To build a Medusa-enabled engine requires checkpoints that contain Medusa heads. NVIDIA provides TensorRT-LLM checkpoints on the NVIDIA page on Hugging Face. The checkpoints are pre-quantized and can be directly built after downloading them with the huggingface-cli. After you download the checkpoints, run the following command. Make sure to specify the $tp_size supported by your Medusa checkpoint and the path to its stored location $checkpoint_dir. Additionally, $max_seq_len should be set to the model’s maximum position embedding.

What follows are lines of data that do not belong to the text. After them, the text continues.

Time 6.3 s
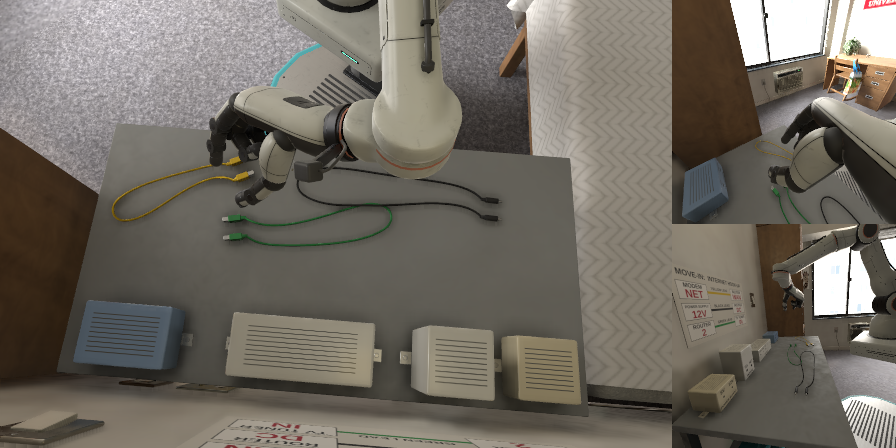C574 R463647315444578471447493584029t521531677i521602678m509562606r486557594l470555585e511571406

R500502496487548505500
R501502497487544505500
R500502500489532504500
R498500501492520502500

Using Llama-3.1 70B as an example, for a tensor parallel 8 and bfloat16 dtype:

tp_size=8
max_seq_len=131072
trtllm-build --checkpoint_dir $checkpoint_dir \
    --speculative_decoding_mode medusa \
    --max_batch_size 1 \
    --gpt_attention_plugin bfloat16 \
    --max_seq_len $max_seq_len \
    --output_dir /tmp/meta-llama/Meta-Llama-3.1-70B/medusa/engine \
    --use_fused_mlp enable \
    --paged_kv_cache enable \
    --use_paged_context_fmha disable \
    --multiple_profiles enable \
    --reduce_fusion enable \
    --use_fp8_context_fmha enable \
    --workers $tp_size \
    --low_latency_gemm_plugin fp8

After the engine is built, you need to define the Medusa choices. The choices are specified with a YAML file like the following example (medusa.yaml):

- [0]
- [0, 0]
- [1]
- [0, 1]
- [2]
- [0, 0, 0]
- [1, 0]
- [0, 2]
- [3]
- [0, 3]
- [4]
- [0, 4]
- [2, 0]
- [0, 5]
- [0, 0, 1]

To run the Medusa-enabled engine, run the following command:

env TRTLLM_ENABLE_PDL=1 \
  UB_ONESHOT=1 \
  UB_TP_SIZE=$tp_size \
  TRTLLM_ENABLE_PDL=1 \
  TRTLLM_PDL_OVERLAP_RATIO=0.15 \
  TRTLLM_PREFETCH_RATIO=-1 \
  trtllm-bench --model meta-llama/Meta-Llama-3-70B \
  latency \
  --dataset $DATASET_PATH \
  --engine_dir /tmp/meta-llama/Meta-Llama-3-70B/medusa/engine \
  --medusa_choices medusa.yml

Summary

The following table summarizes the commands needed for running benchmarks:

Scenario

Phase

Command

Dataset

Preparation

python benchmarks/cpp/prepare_dataset.py --stdout --tokenizer $HF_MODEL token-norm-dist --input-mean $ISL --output-mean $OSL --input-stdev 0 --output-stdev 0 --num-requests $NUM_REQUESTS > $DATASET_PATH

Throughput

Build

trtllm-bench --model $HF_MODEL build --dataset $DATASET_PATH

Throughput

Benchmark

trtllm-bench --model $HF_MODEL throughput --dataset $DATASET_PATH --engine_dir $ENGINE_DIR

Latency

Build

See section about building low latency engines

Non-Medusa Latency

Benchmark

trtllm-bench --model $HF_MODEL latency --dataset $DATASET_PATH --engine_dir $ENGINE_DIR

Medusa Latency

Benchmark

trtllm-bench --model $HF_MODEL latency --dataset $DATASET_PATH --engine_dir $ENGINE_DIR --medusa_choices $MEDUSA_CHOICES

where,

$HF_MODEL

The Hugging Face name of a model.

$NUM_REQUESTS

The number of requests to generate.

$DATASET_PATH

The path where the dataset was written when preparing the dataset.

$ENGINE_DIR

The engine directory as printed by trtllm-bench build.

$MEDUSA_CHOICES

A YAML config representing the Medusa tree for the benchmark.